At the IRS, we work to support our nation’s charities in many different ways. In my organization, we oversee the tax-exempt groups that do vital work for our nation. And many of us who work for the IRS use our free time to volunteer and contribute in countless ways to charitable organizations and churches across the country.
This year, there’s an additional component at play with so many people, businesses and organizations struggling due to COVID-19. Many people may not realize it, but there’s a special tax deduction available for them through Dec. 31, 2020 for cash donations up to $300 to qualifying charities.
As we enter the season of giving, I encourage people to take a few minutes to understand this new change. This could help taxpayers when they file their taxes in 2021 – and help many organizations across the country as they try to help people coping with the coronavirus. Many charities are struggling this year, and donations for many are down.
The Coronavirus Aid, Relief and Economic Security (CARES) Act, enacted by Congress last spring, includes several temporary tax changes helping charities. This includes a special $300 deduction designed especially for people who choose to take the standard deduction, rather than itemizing their deductions.

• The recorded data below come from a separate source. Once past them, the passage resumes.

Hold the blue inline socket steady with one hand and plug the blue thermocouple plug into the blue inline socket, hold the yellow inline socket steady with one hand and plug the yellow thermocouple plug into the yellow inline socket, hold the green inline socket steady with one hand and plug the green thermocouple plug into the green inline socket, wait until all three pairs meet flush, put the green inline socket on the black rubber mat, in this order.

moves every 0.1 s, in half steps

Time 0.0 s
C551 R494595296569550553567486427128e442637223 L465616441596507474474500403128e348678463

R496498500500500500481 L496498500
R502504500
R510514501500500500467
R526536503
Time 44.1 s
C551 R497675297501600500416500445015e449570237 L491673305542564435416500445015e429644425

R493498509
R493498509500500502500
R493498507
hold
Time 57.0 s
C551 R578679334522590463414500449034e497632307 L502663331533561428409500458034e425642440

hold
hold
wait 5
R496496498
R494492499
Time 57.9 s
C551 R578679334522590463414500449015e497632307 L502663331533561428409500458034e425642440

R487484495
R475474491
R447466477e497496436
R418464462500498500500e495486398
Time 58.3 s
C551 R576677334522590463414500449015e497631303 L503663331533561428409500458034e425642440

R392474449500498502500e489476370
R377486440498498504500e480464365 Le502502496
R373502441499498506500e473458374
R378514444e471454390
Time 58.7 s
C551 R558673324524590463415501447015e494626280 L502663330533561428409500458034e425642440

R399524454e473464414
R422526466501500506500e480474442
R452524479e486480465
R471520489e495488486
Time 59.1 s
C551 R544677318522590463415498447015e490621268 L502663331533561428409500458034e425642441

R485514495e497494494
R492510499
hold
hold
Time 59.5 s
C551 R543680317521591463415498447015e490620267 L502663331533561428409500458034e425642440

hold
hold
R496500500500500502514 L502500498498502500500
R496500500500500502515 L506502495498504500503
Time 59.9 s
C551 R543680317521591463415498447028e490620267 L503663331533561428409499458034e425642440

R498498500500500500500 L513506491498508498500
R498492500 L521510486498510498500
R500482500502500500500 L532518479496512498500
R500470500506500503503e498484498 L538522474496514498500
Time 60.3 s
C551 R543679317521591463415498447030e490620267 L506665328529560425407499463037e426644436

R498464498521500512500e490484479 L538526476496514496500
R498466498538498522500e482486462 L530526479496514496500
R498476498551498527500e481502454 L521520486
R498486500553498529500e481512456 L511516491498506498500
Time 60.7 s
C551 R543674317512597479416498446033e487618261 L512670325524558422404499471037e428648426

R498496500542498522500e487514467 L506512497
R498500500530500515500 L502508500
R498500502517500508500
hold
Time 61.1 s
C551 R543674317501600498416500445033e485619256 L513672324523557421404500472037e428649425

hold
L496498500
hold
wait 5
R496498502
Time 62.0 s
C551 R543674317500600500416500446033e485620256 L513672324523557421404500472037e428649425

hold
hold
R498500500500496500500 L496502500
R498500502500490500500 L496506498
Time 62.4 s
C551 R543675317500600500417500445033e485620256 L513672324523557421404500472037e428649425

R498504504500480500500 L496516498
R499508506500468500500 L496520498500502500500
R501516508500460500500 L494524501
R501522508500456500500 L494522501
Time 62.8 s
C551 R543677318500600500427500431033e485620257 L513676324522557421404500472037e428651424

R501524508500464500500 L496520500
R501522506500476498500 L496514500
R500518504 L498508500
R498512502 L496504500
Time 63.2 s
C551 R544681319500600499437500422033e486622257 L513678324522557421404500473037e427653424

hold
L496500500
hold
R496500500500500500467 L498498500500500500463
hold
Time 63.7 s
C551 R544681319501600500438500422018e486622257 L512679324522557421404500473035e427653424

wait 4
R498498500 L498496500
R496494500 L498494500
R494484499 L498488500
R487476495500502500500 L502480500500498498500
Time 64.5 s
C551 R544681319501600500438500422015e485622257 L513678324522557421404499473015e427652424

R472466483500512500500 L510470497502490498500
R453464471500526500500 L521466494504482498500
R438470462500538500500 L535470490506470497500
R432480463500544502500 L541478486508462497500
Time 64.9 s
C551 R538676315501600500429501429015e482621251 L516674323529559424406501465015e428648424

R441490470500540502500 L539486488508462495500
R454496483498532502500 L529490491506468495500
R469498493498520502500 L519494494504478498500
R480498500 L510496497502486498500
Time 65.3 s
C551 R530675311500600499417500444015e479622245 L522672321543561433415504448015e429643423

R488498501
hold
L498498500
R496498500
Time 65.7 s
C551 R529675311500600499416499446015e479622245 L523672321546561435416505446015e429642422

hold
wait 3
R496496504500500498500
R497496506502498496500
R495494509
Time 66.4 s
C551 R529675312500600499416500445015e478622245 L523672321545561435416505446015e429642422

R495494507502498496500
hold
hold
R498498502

What does this mean for the average taxpayer? Nearly nine in 10 taxpayers now take the standard deduction and could potentially qualify for this new tax deduction. Our most recent figures from 2018 show more than 134 million taxpayers claimed the standard deduction, representing more than 87% of all filers.
So if someone makes a cash donation to a qualifying charity before the end of 2020, they can get a deduction of up to $300. This will be easy to report when they fill out their Form 1040 in 2021, especially if they file electronically.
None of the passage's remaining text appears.